“前面四十里路到下一个镇子,没有店没有村没有水,你这脚走过去天黑了都到不了。”
他抬手指了指那排自行车。
“挑一辆骑走,不要钱,到了镇上放在路边就行,下回我路过了收回来。”
许安愣了一下。
“不要钱?”
“不要。”
“那这些车都是您的?”
老头蹲下来打开工具箱翻了两下,从里面摸出一把活动扳手攥在手里。
“有的是我自己的,有的是别人骑坏了不要了搁路边的我捡回来修好了,有的是镇上人家换了新车把旧的给我的,来路不一样但到我手里都是一样的,修好了放在这谁骑都行。”
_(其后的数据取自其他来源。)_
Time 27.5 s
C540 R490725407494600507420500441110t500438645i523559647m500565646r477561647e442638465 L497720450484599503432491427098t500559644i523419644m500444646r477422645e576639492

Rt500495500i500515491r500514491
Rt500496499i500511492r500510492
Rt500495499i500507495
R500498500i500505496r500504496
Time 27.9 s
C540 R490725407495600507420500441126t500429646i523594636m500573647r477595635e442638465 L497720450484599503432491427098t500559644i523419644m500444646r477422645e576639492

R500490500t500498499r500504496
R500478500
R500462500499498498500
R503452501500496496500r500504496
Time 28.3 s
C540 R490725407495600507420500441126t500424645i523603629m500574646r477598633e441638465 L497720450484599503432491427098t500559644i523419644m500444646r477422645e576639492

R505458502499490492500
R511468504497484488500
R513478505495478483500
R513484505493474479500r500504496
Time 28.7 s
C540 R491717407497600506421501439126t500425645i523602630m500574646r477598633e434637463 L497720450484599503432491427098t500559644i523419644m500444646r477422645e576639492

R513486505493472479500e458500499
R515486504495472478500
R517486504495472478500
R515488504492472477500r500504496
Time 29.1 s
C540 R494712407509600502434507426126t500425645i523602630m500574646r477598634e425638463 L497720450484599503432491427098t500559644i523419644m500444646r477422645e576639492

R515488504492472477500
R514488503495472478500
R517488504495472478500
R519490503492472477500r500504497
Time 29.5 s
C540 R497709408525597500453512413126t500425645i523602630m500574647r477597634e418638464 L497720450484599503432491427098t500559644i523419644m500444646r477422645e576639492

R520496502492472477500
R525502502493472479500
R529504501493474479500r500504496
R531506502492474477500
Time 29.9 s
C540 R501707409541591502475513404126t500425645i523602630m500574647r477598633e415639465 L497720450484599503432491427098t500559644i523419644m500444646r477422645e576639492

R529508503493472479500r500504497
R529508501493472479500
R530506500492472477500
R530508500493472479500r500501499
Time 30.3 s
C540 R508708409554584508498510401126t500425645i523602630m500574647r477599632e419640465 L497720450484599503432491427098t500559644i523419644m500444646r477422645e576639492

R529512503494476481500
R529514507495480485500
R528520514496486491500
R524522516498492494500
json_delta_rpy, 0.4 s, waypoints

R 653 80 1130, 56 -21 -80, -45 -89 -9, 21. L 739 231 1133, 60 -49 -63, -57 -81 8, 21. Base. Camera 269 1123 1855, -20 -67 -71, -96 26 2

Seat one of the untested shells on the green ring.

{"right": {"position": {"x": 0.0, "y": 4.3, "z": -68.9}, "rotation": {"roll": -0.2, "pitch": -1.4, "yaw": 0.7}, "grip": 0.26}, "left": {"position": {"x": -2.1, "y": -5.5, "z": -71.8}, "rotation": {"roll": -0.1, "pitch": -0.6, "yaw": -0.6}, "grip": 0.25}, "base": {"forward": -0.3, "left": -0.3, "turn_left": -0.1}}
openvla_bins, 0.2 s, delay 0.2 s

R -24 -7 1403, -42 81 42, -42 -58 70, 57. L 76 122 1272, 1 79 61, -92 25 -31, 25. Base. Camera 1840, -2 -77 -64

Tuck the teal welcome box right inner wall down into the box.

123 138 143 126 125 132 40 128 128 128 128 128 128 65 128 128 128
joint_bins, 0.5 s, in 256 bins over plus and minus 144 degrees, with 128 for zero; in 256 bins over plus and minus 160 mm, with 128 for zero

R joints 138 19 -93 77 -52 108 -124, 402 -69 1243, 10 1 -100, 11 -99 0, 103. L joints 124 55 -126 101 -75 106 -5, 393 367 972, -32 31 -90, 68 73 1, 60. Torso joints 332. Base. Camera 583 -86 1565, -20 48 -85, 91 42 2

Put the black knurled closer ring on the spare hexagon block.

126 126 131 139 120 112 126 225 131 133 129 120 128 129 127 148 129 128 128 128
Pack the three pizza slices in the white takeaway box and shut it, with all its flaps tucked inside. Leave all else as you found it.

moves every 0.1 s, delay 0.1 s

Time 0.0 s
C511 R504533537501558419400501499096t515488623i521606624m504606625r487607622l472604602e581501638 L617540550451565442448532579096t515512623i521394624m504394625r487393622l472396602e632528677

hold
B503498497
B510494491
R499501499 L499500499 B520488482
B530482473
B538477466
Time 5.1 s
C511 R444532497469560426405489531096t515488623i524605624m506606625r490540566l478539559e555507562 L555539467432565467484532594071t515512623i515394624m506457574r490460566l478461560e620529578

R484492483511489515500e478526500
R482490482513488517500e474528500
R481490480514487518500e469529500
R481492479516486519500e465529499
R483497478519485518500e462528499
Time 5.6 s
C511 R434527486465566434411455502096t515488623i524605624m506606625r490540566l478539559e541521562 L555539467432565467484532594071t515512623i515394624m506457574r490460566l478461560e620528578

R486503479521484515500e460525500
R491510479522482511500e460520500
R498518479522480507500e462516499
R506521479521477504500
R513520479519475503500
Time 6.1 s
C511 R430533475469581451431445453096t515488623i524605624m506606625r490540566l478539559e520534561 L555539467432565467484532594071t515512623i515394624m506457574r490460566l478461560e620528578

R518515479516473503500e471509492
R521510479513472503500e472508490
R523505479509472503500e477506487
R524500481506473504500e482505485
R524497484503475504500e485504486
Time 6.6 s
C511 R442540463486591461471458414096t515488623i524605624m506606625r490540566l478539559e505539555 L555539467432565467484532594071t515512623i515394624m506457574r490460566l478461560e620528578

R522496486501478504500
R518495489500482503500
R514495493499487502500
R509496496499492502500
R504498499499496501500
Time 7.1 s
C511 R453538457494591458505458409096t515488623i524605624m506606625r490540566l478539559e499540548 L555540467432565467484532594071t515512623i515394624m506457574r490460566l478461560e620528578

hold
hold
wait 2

他从自行车排里面拽出了一辆黑色的轻便车推到许安面前,车不大但车架结实,轮胎的花纹还比较深没怎么磨。
“你个子不高骑这辆合适,座椅高度我调过了,试试。”
许安伸手握了一落车把,车把的橡胶套磨得光滑但没有裂口,他下意识地捏了一下刹车。
“等一下。”
老头的声音忽然变了一个调。
不是之前那种随和的聊天语气,带了一点他自己可能都没察觉的严肃。
他从许安手里把车接了过去,蹲在前轮旁边,右手握着刹车把反复捏了三下,每捏一下他的左手都贴在刹车片上面感受闸皮跟钢圈接触的力度。
然后他绕到后轮蹲下来,同样的动作重复了三遍,手指在闸皮的表面来回摸了两遍。
直播间有人注意到了。
“他在检查刹车?”
“前后轮各捏三次,每次捏的力度不一样,第一次轻第二次中第三次重,这是在测试刹车片在不同力度下的制动反应。”
“楼上你是开修车铺的吧这都看得出来。”
“你们看他摸闸皮的时候那个手指的动作,跟弹钢琴似的一根一根地在感受磨损程度。”
老头站起来了,拍了拍膝盖上的土,从工具箱里拿出了一把内六角扳手调了一下后刹车的松紧度,然后又蹲下去捏了两遍。
“行了,刹车没问题。”
他把车推回到许安面前的时候脸上的表情又恢复了之前那种随和。
“骑吧。”
许安没有马上接,他看着老头站在那排自行车前面,忽然注意到了一个细节。
每辆车的前轮和后轮旁边都绑着一小段红布条,有的红布条颜色鲜艳有的已经褪成了粉白色,但每辆车都有。
“大爷,那些红布条是啥意思?”
老头回头看了一眼那排车。
“检查过了的绑红的,没检查的不绑。有人骑走了还回来,我重新检查一遍再绑上,没检查的不准骑。”
“每辆都要检查?”
“每辆都要,重点是刹车。”
老头从口袋里面摸出一根烟点上了,吸了一口坐在苦楝树底下的石头上面,把活动扳手搁在膝盖上面。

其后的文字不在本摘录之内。